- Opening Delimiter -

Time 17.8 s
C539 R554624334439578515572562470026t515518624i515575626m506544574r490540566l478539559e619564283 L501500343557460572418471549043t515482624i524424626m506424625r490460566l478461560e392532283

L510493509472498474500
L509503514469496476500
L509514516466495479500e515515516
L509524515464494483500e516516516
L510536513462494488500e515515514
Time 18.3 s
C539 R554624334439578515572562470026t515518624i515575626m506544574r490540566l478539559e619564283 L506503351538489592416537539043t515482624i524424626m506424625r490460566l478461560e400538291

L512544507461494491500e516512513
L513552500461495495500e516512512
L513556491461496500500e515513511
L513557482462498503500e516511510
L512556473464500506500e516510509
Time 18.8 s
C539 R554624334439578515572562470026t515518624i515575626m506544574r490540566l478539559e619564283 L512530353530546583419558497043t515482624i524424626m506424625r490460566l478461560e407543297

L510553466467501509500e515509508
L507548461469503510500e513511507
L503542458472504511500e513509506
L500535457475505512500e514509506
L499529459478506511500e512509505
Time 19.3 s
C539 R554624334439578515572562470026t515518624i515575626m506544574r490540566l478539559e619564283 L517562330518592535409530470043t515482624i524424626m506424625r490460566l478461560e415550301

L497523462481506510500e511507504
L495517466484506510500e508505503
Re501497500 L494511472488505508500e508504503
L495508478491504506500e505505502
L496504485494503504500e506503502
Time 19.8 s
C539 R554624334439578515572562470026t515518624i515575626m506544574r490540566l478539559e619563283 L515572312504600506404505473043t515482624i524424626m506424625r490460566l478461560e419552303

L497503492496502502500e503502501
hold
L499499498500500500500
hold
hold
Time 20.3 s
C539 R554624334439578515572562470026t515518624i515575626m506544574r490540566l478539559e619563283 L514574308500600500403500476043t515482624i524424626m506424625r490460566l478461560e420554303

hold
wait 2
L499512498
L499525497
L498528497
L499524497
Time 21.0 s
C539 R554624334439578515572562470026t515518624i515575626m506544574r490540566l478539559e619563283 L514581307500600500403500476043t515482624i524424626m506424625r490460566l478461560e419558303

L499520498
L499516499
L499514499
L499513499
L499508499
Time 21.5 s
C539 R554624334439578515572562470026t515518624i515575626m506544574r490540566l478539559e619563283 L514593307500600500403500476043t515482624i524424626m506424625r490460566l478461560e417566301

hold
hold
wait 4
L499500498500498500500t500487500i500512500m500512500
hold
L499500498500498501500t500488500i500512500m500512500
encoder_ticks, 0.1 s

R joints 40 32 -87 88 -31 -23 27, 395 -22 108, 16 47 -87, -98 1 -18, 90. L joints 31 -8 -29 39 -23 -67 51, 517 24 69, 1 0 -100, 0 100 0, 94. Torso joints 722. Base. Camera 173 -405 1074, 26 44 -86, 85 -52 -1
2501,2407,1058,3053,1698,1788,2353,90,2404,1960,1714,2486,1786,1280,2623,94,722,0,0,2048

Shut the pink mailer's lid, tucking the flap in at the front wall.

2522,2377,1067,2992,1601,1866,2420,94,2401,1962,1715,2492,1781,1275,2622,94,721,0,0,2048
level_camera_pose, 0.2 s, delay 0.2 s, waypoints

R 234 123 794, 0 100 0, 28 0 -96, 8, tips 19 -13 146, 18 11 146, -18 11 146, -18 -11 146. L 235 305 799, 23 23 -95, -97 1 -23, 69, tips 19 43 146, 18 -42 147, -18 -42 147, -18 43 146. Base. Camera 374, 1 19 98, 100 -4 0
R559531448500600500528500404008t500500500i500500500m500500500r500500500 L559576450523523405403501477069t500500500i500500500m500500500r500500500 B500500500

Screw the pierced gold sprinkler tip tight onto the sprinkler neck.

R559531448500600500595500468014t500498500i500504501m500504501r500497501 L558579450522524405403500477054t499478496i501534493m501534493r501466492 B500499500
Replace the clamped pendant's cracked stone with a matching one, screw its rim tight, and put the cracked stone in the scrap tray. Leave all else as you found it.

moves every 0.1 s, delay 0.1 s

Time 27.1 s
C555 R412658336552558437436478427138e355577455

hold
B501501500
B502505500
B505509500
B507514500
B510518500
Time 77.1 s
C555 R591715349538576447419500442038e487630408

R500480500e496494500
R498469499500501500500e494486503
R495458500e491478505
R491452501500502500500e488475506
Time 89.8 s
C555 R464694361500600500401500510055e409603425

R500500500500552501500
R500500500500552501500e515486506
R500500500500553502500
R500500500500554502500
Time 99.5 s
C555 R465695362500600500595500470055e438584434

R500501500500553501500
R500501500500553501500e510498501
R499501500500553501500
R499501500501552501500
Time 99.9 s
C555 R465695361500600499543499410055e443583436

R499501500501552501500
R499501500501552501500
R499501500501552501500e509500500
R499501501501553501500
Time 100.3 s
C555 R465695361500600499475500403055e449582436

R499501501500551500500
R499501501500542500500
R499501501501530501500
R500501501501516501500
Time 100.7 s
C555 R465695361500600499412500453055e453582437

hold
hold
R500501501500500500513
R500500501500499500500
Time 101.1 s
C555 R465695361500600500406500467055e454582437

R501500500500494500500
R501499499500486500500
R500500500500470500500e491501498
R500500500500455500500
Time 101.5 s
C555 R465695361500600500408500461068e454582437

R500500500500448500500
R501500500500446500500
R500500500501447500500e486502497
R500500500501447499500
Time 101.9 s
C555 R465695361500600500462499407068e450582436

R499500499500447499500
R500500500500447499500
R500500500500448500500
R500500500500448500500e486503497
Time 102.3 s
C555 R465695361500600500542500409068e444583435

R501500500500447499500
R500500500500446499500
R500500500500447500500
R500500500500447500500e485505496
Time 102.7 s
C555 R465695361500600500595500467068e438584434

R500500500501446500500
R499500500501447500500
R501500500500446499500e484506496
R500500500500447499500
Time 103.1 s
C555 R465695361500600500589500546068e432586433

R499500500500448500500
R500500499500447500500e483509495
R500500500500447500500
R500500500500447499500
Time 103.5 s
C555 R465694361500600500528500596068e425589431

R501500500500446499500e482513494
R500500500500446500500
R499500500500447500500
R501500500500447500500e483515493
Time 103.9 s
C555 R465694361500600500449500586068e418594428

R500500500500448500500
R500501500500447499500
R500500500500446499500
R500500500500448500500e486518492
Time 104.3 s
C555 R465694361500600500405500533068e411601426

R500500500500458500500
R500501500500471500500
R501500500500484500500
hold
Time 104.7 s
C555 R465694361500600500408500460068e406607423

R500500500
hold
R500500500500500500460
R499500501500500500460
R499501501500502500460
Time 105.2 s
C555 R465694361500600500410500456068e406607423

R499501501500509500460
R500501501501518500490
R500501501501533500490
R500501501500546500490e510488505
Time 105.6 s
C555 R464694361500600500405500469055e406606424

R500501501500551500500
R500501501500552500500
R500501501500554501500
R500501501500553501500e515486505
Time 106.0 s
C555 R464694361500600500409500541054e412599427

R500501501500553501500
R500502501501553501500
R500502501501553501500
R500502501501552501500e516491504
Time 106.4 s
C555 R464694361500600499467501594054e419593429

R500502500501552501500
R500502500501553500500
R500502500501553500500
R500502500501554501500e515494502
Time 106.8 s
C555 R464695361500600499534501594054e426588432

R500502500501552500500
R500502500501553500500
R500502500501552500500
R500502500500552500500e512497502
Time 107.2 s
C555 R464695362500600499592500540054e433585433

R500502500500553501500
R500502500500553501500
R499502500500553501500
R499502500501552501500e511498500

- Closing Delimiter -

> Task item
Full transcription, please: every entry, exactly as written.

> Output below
Time 17.8 s
C539 R554624334439578515572562470026t515518624i515575626m506544574r490540566l478539559e619564283 L501500343557460572418471549043t515482624i524424626m506424625r490460566l478461560e392532283

L510493509472498474500
L509503514469496476500
L509514516466495479500e515515516
L509524515464494483500e516516516
L510536513462494488500e515515514
Time 18.3 s
C539 R554624334439578515572562470026t515518624i515575626m506544574r490540566l478539559e619564283 L506503351538489592416537539043t515482624i524424626m506424625r490460566l478461560e400538291

L512544507461494491500e516512513
L513552500461495495500e516512512
L513556491461496500500e515513511
L513557482462498503500e516511510
L512556473464500506500e516510509
Time 18.8 s
C539 R554624334439578515572562470026t515518624i515575626m506544574r490540566l478539559e619564283 L512530353530546583419558497043t515482624i524424626m506424625r490460566l478461560e407543297

L510553466467501509500e515509508
L507548461469503510500e513511507
L503542458472504511500e513509506
L500535457475505512500e514509506
L499529459478506511500e512509505
Time 19.3 s
C539 R554624334439578515572562470026t515518624i515575626m506544574r490540566l478539559e619564283 L517562330518592535409530470043t515482624i524424626m506424625r490460566l478461560e415550301

L497523462481506510500e511507504
L495517466484506510500e508505503
Re501497500 L494511472488505508500e508504503
L495508478491504506500e505505502
L496504485494503504500e506503502
Time 19.8 s
C539 R554624334439578515572562470026t515518624i515575626m506544574r490540566l478539559e619563283 L515572312504600506404505473043t515482624i524424626m506424625r490460566l478461560e419552303

L497503492496502502500e503502501
hold
L499499498500500500500
hold
hold
Time 20.3 s
C539 R554624334439578515572562470026t515518624i515575626m506544574r490540566l478539559e619563283 L514574308500600500403500476043t515482624i524424626m506424625r490460566l478461560e420554303

hold
wait 2
L499512498
L499525497
L498528497
L499524497
Time 21.0 s
C539 R554624334439578515572562470026t515518624i515575626m506544574r490540566l478539559e619563283 L514581307500600500403500476043t515482624i524424626m506424625r490460566l478461560e419558303

L499520498
L499516499
L499514499
L499513499
L499508499
Time 21.5 s
C539 R554624334439578515572562470026t515518624i515575626m506544574r490540566l478539559e619563283 L514593307500600500403500476043t515482624i524424626m506424625r490460566l478461560e417566301

hold
hold
wait 4
L499500498500498500500t500487500i500512500m500512500
hold
L499500498500498501500t500488500i500512500m500512500
encoder_ticks, 0.1 s

R joints 40 32 -87 88 -31 -23 27, 395 -22 108, 16 47 -87, -98 1 -18, 90. L joints 31 -8 -29 39 -23 -67 51, 517 24 69, 1 0 -100, 0 100 0, 94. Torso joints 722. Base. Camera 173 -405 1074, 26 44 -86, 85 -52 -1
2501,2407,1058,3053,1698,1788,2353,90,2404,1960,1714,2486,1786,1280,2623,94,722,0,0,2048

Shut the pink mailer's lid, tucking the flap in at the front wall.

2522,2377,1067,2992,1601,1866,2420,94,2401,1962,1715,2492,1781,1275,2622,94,721,0,0,2048
level_camera_pose, 0.2 s, delay 0.2 s, waypoints

R 234 123 794, 0 100 0, 28 0 -96, 8, tips 19 -13 146, 18 11 146, -18 11 146, -18 -11 146. L 235 305 799, 23 23 -95, -97 1 -23, 69, tips 19 43 146, 18 -42 147, -18 -42 147, -18 43 146. Base. Camera 374, 1 19 98, 100 -4 0
R559531448500600500528500404008t500500500i500500500m500500500r500500500 L559576450523523405403501477069t500500500i500500500m500500500r500500500 B500500500

Screw the pierced gold sprinkler tip tight onto the sprinkler neck.

R559531448500600500595500468014t500498500i500504501m500504501r500497501 L558579450522524405403500477054t499478496i501534493m501534493r501466492 B500499500
Replace the clamped pendant's cracked stone with a matching one, screw its rim tight, and put the cracked stone in the scrap tray. Leave all else as you found it.

moves every 0.1 s, delay 0.1 s

Time 27.1 s
C555 R412658336552558437436478427138e355577455

hold
B501501500
B502505500
B505509500
B507514500
B510518500
Time 77.1 s
C555 R591715349538576447419500442038e487630408

R500480500e496494500
R498469499500501500500e494486503
R495458500e491478505
R491452501500502500500e488475506
Time 89.8 s
C555 R464694361500600500401500510055e409603425

R500500500500552501500
R500500500500552501500e515486506
R500500500500553502500
R500500500500554502500
Time 99.5 s
C555 R465695362500600500595500470055e438584434

R500501500500553501500
R500501500500553501500e510498501
R499501500500553501500
R499501500501552501500
Time 99.9 s
C555 R465695361500600499543499410055e443583436

R499501500501552501500
R499501500501552501500
R499501500501552501500e509500500
R499501501501553501500
Time 100.3 s
C555 R465695361500600499475500403055e449582436

R499501501500551500500
R499501501500542500500
R499501501501530501500
R500501501501516501500
Time 100.7 s
C555 R465695361500600499412500453055e453582437

hold
hold
R500501501500500500513
R500500501500499500500
Time 101.1 s
C555 R465695361500600500406500467055e454582437

R501500500500494500500
R501499499500486500500
R500500500500470500500e491501498
R500500500500455500500
Time 101.5 s
C555 R465695361500600500408500461068e454582437

R500500500500448500500
R501500500500446500500
R500500500501447500500e486502497
R500500500501447499500
Time 101.9 s
C555 R465695361500600500462499407068e450582436

R499500499500447499500
R500500500500447499500
R500500500500448500500
R500500500500448500500e486503497
Time 102.3 s
C555 R465695361500600500542500409068e444583435

R501500500500447499500
R500500500500446499500
R500500500500447500500
R500500500500447500500e485505496
Time 102.7 s
C555 R465695361500600500595500467068e438584434

R500500500501446500500
R499500500501447500500
R501500500500446499500e484506496
R500500500500447499500
Time 103.1 s
C555 R465695361500600500589500546068e432586433

R499500500500448500500
R500500499500447500500e483509495
R500500500500447500500
R500500500500447499500
Time 103.5 s
C555 R465694361500600500528500596068e425589431

R501500500500446499500e482513494
R500500500500446500500
R499500500500447500500
R501500500500447500500e483515493
Time 103.9 s
C555 R465694361500600500449500586068e418594428

R500500500500448500500
R500501500500447499500
R500500500500446499500
R500500500500448500500e486518492
Time 104.3 s
C555 R465694361500600500405500533068e411601426

R500500500500458500500
R500501500500471500500
R501500500500484500500
hold
Time 104.7 s
C555 R465694361500600500408500460068e406607423

R500500500
hold
R500500500500500500460
R499500501500500500460
R499501501500502500460
Time 105.2 s
C555 R465694361500600500410500456068e406607423

R499501501500509500460
R500501501501518500490
R500501501501533500490
R500501501500546500490e510488505
Time 105.6 s
C555 R464694361500600500405500469055e406606424

R500501501500551500500
R500501501500552500500
R500501501500554501500
R500501501500553501500e515486505
Time 106.0 s
C555 R464694361500600500409500541054e412599427

R500501501500553501500
R500502501501553501500
R500502501501553501500
R500502501501552501500e516491504
Time 106.4 s
C555 R464694361500600499467501594054e419593429

R500502500501552501500
R500502500501553500500
R500502500501553500500
R500502500501554501500e515494502
Time 106.8 s
C555 R464695361500600499534501594054e426588432

R500502500501552500500
R500502500501553500500
R500502500501552500500
R500502500500552500500e512497502
Time 107.2 s
C555 R464695362500600499592500540054e433585433

R500502500500553501500
R500502500500553501500
R499502500500553501500
R499502500501552501500e511498500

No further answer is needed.